Before I started work as a ranger in KNP, the NSW Soil Conservation Service undertook successful restoration and revegetation projects within the alpine areas of KNP. Their aim was to stabilise the devastating erosion and vegetation loss caused by a century of cattle grazing in the NSW Alps. Fortunately, following the efforts of a number of dedicated scientists (Costin, Wimbush et al) and due to concerns about water quality for the Snowy Scheme, grazing within KNP ceased in 1972.

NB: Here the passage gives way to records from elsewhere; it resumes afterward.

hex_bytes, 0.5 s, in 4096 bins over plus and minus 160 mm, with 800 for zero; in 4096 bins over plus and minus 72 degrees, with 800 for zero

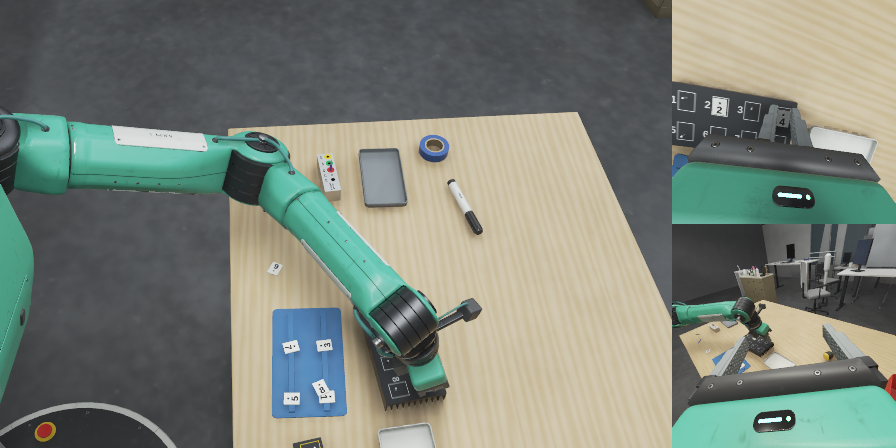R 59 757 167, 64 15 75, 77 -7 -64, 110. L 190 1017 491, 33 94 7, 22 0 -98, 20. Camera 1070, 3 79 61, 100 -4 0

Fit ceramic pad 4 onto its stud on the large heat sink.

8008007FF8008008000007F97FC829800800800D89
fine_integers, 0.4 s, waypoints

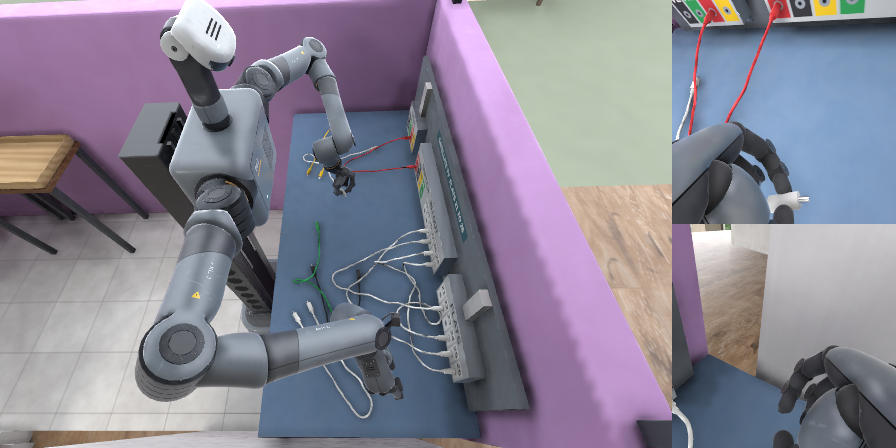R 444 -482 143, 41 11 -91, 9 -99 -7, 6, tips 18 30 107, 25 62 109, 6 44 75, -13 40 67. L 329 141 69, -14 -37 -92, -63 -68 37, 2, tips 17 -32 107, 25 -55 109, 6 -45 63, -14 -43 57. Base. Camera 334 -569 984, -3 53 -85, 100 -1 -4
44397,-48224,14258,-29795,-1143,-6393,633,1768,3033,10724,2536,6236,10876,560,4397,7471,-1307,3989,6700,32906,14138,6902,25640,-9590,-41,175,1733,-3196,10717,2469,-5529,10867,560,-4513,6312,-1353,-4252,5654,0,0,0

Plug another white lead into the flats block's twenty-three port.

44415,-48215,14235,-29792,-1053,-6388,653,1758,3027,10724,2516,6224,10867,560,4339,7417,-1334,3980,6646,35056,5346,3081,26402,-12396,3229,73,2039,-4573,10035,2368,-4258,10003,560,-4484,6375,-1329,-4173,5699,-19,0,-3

Unfortunately, the Kosciuszko Wild Horse Heritage Act will not only undo decades of work undertaken by the Soil Conservation Service and scientists, it will destroy the environmental integrity of KNP by turning the Park into a horse paddock. The Bill essentially places thousands of years of natural heritage second to the nostalgia felt towards a destructive introduced animal species located in one of the world’s most fragile alpine environments. The Bill ignores the Government’s own scientists who have declared the presence of feral horses in KNP to be a ‘threatening process’. In addition it will significantly degrade the water catchment quality for three Australian states and see the continuation of animal suffering.
Until science finds a humane and cost-effective method of brumby population control, a properly planned, independently-monitored aerial shooting program is the only effective means to control feral horse numbers in the NSW Alps. Aerial and ground shooting should occur alongside live capture and re-homing programs. However, capture and re-homing are not by themselves effective control solutions.

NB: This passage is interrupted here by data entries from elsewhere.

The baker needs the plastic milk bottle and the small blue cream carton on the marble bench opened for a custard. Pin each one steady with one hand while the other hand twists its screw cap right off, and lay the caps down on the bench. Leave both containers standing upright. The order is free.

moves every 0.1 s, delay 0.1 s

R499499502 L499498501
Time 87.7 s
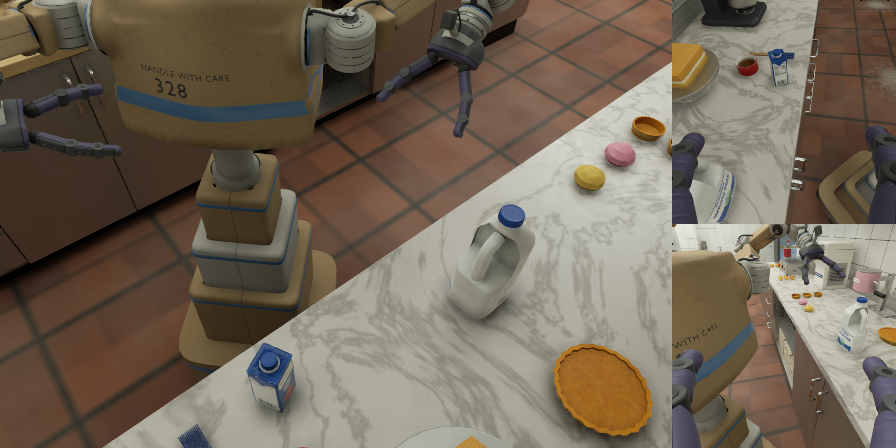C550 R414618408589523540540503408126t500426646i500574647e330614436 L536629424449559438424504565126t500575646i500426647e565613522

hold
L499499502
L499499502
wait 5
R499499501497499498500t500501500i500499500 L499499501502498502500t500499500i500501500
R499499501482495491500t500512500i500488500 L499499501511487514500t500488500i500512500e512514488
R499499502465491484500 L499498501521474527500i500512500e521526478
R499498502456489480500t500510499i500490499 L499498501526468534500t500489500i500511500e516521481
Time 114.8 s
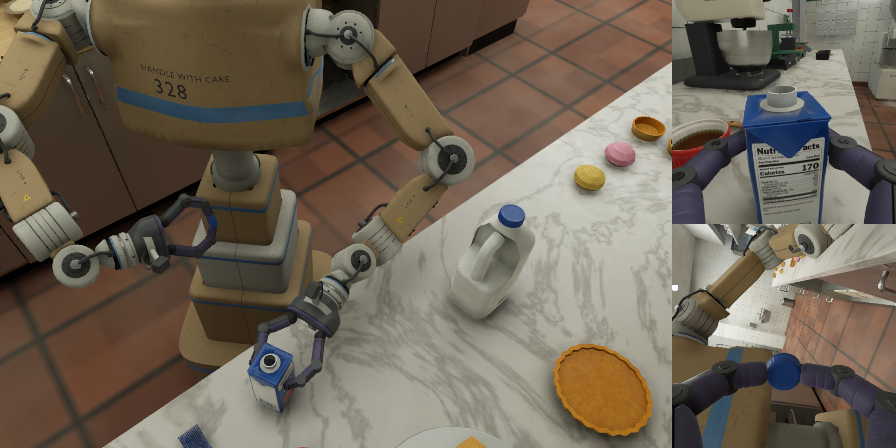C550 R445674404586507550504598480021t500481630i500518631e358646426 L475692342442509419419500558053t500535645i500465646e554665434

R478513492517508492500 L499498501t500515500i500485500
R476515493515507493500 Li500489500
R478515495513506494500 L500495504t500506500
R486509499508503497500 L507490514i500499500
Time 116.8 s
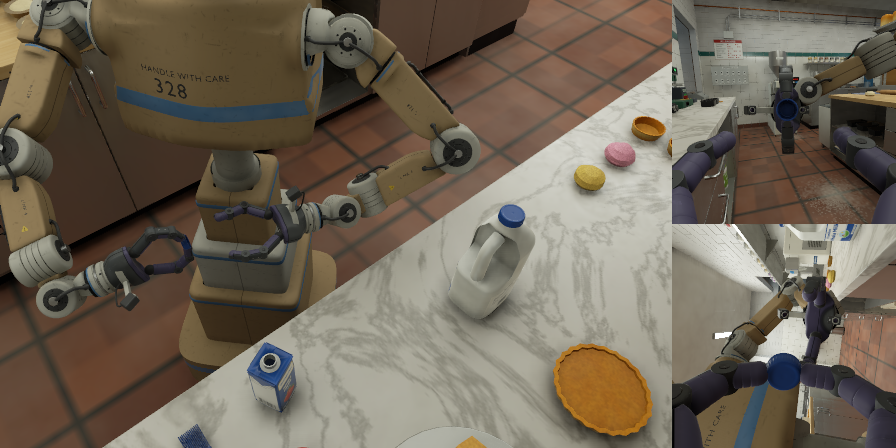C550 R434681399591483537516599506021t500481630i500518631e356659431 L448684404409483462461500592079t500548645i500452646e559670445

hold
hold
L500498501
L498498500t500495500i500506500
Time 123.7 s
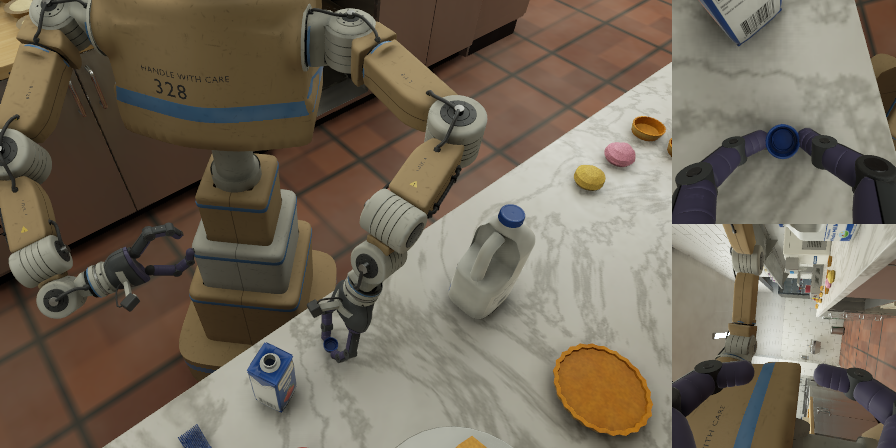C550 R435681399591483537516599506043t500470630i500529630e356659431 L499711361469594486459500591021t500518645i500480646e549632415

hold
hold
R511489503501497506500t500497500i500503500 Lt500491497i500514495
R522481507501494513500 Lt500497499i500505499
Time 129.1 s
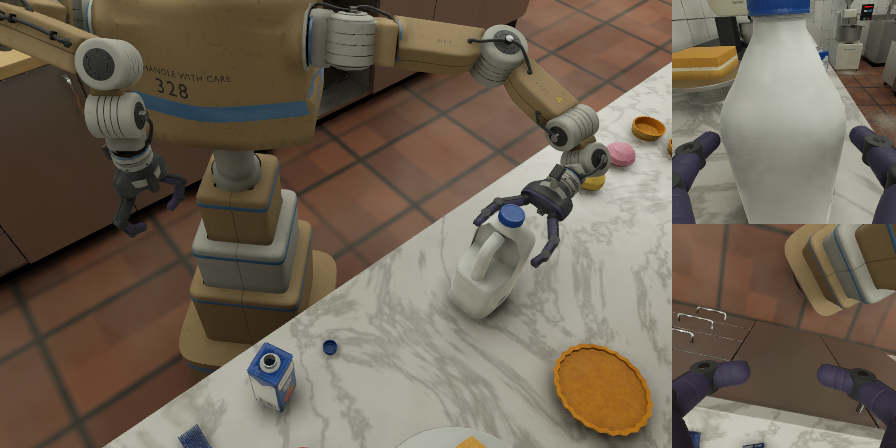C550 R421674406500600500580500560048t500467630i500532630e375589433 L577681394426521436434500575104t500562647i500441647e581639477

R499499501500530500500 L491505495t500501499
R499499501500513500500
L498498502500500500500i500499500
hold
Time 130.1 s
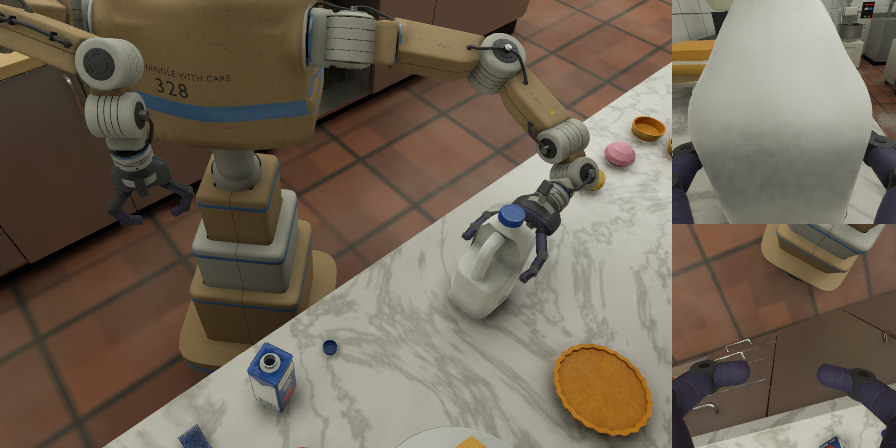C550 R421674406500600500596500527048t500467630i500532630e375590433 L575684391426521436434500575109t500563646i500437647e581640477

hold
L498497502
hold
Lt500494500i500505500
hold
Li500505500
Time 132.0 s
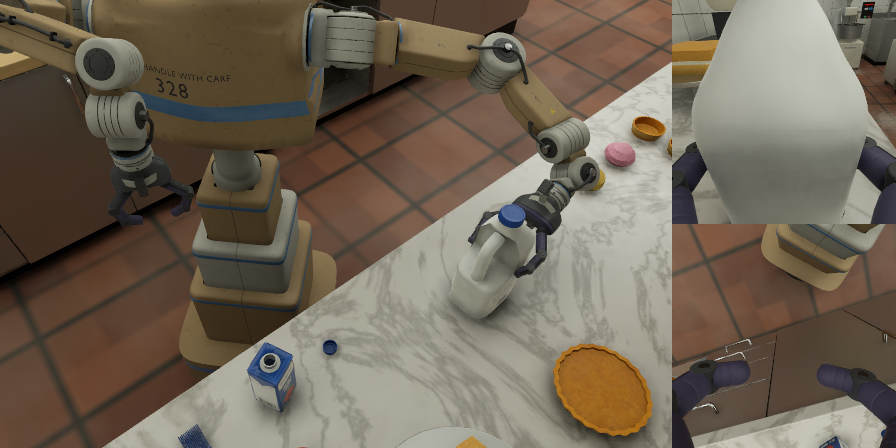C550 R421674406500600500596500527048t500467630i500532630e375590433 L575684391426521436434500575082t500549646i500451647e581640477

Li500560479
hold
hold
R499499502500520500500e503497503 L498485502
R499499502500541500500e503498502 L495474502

Although I found it distressing to deal with the suffering horses, I also have many happy memories from my time as a ranger. My career spanned a golden-era when the NPWS was considered to be one of the top five conservation agencies in the world by the International Union for the Conservation of Nature.

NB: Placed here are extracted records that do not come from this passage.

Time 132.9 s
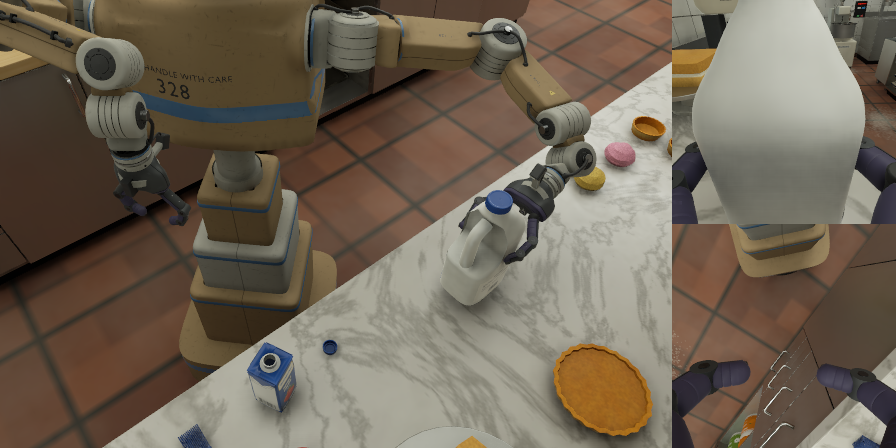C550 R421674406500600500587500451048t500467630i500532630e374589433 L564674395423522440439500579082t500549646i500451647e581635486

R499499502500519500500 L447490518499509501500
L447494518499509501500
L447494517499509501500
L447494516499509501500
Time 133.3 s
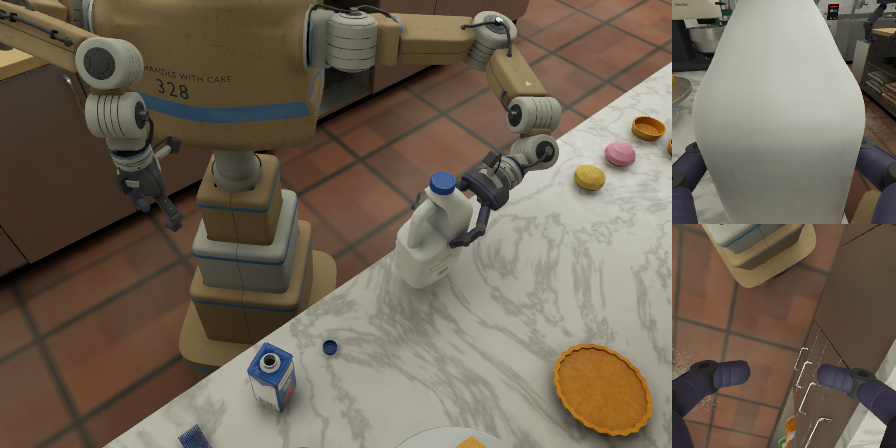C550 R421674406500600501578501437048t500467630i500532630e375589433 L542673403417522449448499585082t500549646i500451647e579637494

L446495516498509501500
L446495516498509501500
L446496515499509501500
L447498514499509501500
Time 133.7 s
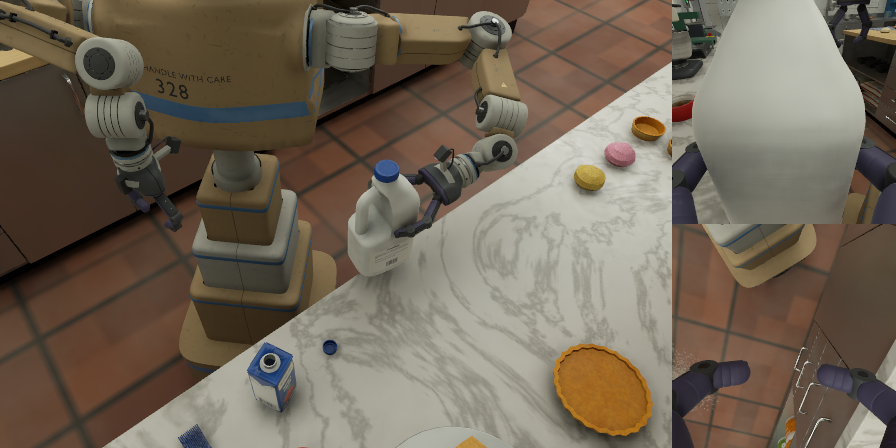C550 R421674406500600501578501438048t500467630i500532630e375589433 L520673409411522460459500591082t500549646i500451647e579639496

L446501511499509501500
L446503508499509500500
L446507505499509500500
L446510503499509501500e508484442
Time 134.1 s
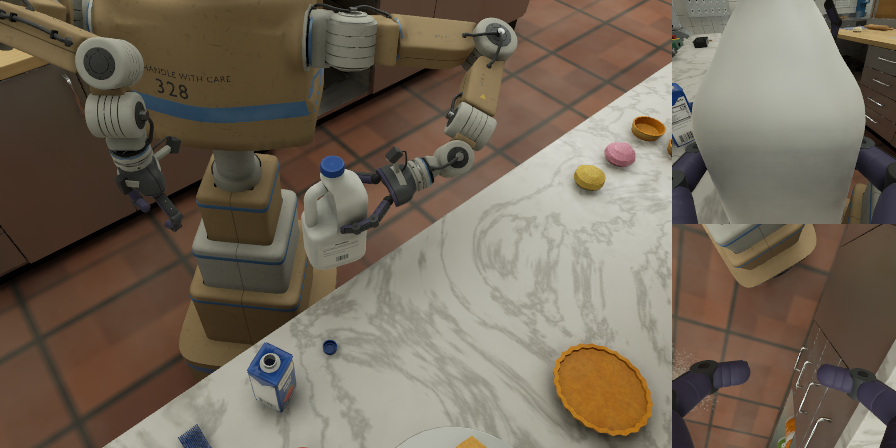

Since 2008, however, staff restructuring and over $100m in budget cuts by the present NSW Coalition Government have severely limited the capacity of NPWS to control both the brumby population in Kosciuszko National Park and most other weed and pest animal species in NSW parks. Whatever mix of methods is used in the future to control the brumby population of KNP, appropriate funding will be needed.
Ross Constable, December 2018

Starving horse Snowy River Valley 2018. Image Chris Cahill.
Thank you for such a clear and well reasoned summary of the brumby problem in KNP. I hope the present NSW government are listening, although with the idiots of the NP led by Barilaro trying to find some relevance and the bean counters led by Perotet, I doubt it.